Moreover, the Legislature plainly intended that the first portion of new paragraph 1 (b) of section 27-1313 limit the State's liability regarding the Department's activities in the remediation of these sites. "[T]he state shall be immune from liability and action with respect to any act or omission done in the discharge of the department's aforesaid responsibility pursuant to this section." In the context of this paragraph, "aforesaid" can only be a reference to the Department's remediation activities (§ 27-1313 [1] [a]). DEC is responsible for remedial programs under this section (ibid.).
Thus, we believe it is clear that the proviso in paragraph 1 (b), stating that liability is not limited for the "ownership or responsibility for the disposal of hazardous wastes", only applies to hazardous wastes owned by the State or where the State is responsible for improper disposal. Only this statutory construction gives meaning to paragraph 1 (b) in its entirety.

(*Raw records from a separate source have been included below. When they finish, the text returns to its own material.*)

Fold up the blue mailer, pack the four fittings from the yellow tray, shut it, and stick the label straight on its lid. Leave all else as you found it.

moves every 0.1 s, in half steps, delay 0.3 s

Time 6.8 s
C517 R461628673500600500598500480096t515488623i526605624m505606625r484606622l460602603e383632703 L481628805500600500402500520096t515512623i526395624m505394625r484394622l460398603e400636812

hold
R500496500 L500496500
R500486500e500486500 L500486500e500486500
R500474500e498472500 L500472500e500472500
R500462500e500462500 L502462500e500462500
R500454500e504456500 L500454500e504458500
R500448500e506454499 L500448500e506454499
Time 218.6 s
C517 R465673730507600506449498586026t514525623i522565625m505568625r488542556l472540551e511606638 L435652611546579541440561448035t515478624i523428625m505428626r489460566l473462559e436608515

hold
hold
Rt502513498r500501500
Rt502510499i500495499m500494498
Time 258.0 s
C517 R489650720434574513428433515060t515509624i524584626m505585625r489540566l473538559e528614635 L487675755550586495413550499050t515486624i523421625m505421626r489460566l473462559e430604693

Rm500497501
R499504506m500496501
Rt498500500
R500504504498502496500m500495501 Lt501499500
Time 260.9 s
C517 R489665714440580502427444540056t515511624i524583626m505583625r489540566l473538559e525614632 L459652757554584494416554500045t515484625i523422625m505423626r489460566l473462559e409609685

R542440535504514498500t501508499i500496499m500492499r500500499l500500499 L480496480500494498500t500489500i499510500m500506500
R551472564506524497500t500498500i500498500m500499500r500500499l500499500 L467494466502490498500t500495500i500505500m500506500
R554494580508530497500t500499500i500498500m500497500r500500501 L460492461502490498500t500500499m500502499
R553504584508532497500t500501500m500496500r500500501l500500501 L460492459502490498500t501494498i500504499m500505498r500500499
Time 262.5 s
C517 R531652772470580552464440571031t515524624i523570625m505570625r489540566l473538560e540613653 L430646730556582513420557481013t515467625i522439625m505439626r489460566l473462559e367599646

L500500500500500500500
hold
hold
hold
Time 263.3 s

Other amendments effectuated by chapter 536 buttress this interpretation for they indicate a legislative intent to limit the State's liability in supervising the cleanup of pollution by others and in cleaning up such sites. For example, section 6 of chapter 536 amended the Navigation Law, in terms substantially the same as section 27-1313 (1) (b) of the Environmental Conservation Law, to limit State liability in cleaning up petroleum spills but exposing the State to liability for its own improper discharges. Also, section 4 of chapter 536 limits the State's liability in supervising court ordered remediation of hazardous waste sites. See also, sections 1 and 8 of chapter 536.
The legislative history of chapter 536 confirms this construction of the paragraph in question. The Governor noted in his approval memorandum that "[t]he State of New York, in its sovereign capacity, supervises, monitors and otherwise participates in remediation activities for the protection of public health and the environment. The legislation reconfirms the State's common law privilege of sovereign immunity for the acts of its officials and employees when fulfilling these duties, as long as the conduct of such officials and employees is not willfully and maliciously tortious or otherwise unlawful" Approval Memorandum of the Governor, July 30, 1987). See also, July 29, 1987 Memorandum for the Governor from Robert Abrams, Attorney General, p 6; July 23, 1987 memorandum to Evan Davis, Counsel to the Governor, from Langdon Marsh, Executive Deputy Commissioner, Department of Environmental Conservation, pp 1-2; July 24, 1987 letter to Evan Davis, Counsel to the Governor, from State Senator Daly.
We conclude that the language in paragraph 1 (b) of section27-1313 of the Environmental Conservation Law, providing that the State's liability is not limited "for the ownership or responsibility for the disposal of hazardous waste, including the cost of cleanup, pursuant to this section", applies only in situations where the State is the owner of hazardous wastes found at a site or is responsible for the improper disposal of hazardous wastes at a site. It has no application to remediation activities of the Department of Environmental Conservation.